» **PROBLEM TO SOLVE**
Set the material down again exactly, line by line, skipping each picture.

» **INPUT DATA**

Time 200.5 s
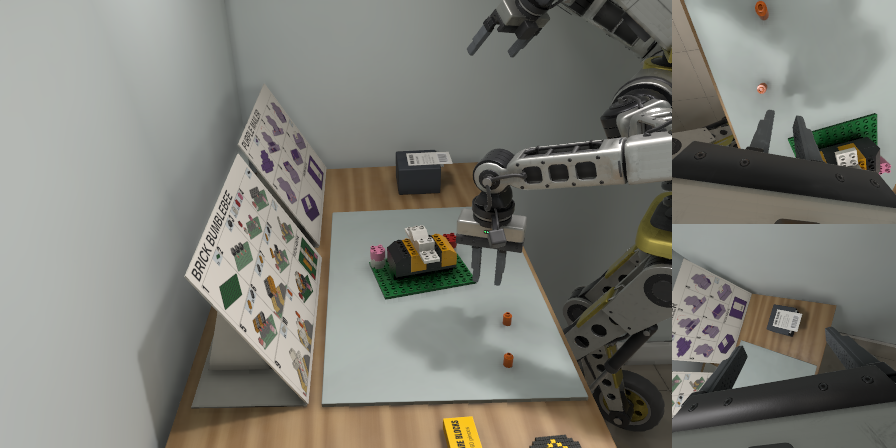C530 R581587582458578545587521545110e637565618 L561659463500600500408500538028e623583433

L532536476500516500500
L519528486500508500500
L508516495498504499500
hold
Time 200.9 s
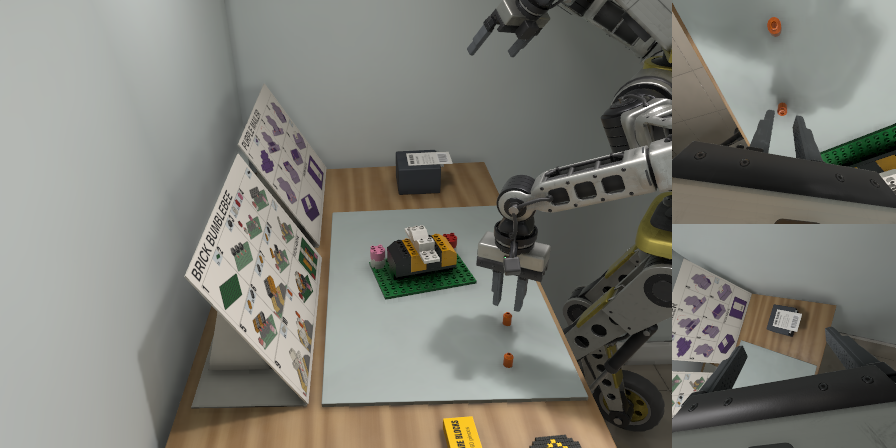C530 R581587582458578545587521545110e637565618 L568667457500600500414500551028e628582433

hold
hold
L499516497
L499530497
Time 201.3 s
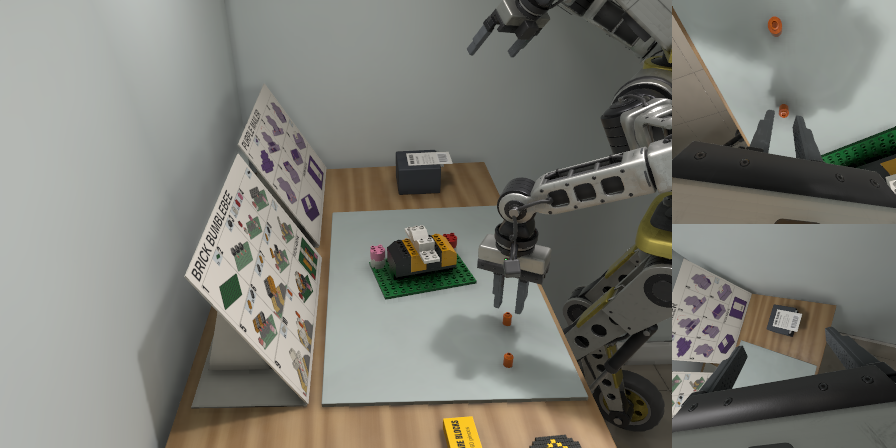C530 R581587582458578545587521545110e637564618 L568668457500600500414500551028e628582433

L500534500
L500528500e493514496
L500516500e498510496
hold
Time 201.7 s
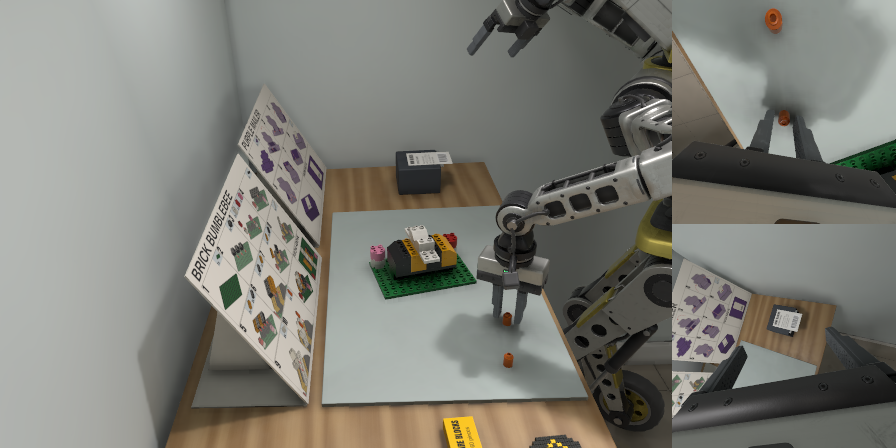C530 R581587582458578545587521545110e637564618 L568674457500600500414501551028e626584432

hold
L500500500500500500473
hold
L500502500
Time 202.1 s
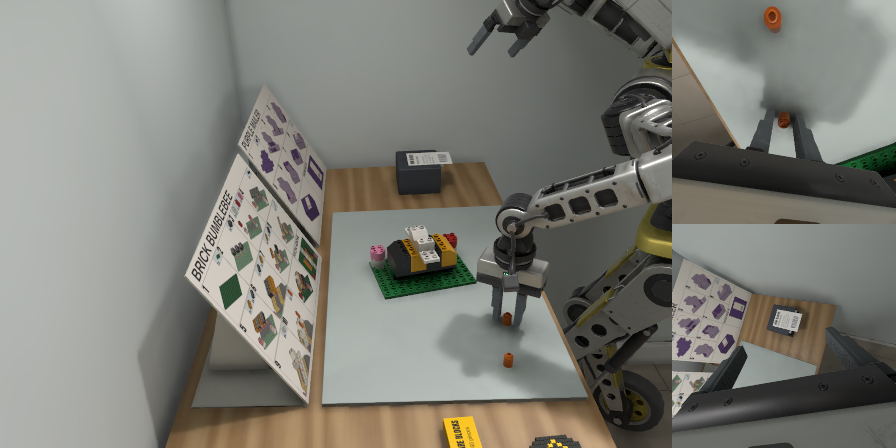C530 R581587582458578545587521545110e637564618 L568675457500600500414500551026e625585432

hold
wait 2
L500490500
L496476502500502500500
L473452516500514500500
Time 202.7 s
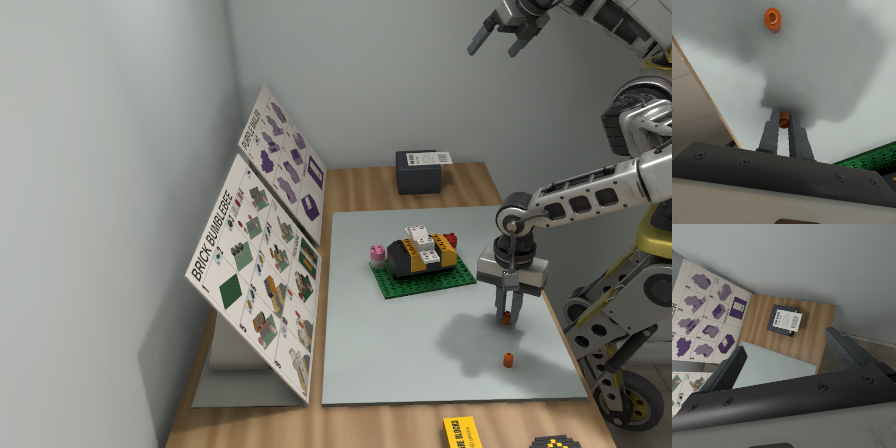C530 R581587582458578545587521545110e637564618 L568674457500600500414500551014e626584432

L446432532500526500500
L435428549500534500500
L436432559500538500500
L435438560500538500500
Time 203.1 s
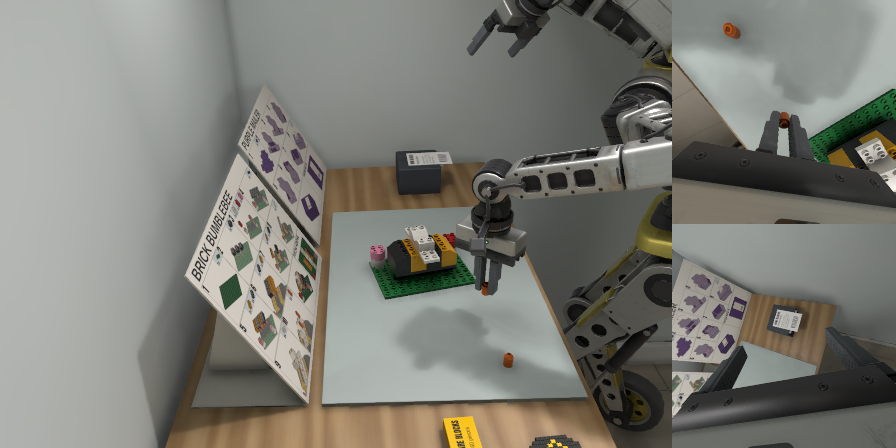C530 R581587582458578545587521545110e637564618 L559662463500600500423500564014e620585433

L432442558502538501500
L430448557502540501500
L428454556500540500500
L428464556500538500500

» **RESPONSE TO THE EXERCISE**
Time 200.5 s
C530 R581587582458578545587521545110e637565618 L561659463500600500408500538028e623583433

L532536476500516500500
L519528486500508500500
L508516495498504499500
hold
Time 200.9 s
C530 R581587582458578545587521545110e637565618 L568667457500600500414500551028e628582433

hold
hold
L499516497
L499530497
Time 201.3 s
C530 R581587582458578545587521545110e637564618 L568668457500600500414500551028e628582433

L500534500
L500528500e493514496
L500516500e498510496
hold
Time 201.7 s
C530 R581587582458578545587521545110e637564618 L568674457500600500414501551028e626584432

hold
L500500500500500500473
hold
L500502500
Time 202.1 s
C530 R581587582458578545587521545110e637564618 L568675457500600500414500551026e625585432

hold
wait 2
L500490500
L496476502500502500500
L473452516500514500500
Time 202.7 s
C530 R581587582458578545587521545110e637564618 L568674457500600500414500551014e626584432

L446432532500526500500
L435428549500534500500
L436432559500538500500
L435438560500538500500
Time 203.1 s
C530 R581587582458578545587521545110e637564618 L559662463500600500423500564014e620585433

L432442558502538501500
L430448557502540501500
L428454556500540500500
L428464556500538500500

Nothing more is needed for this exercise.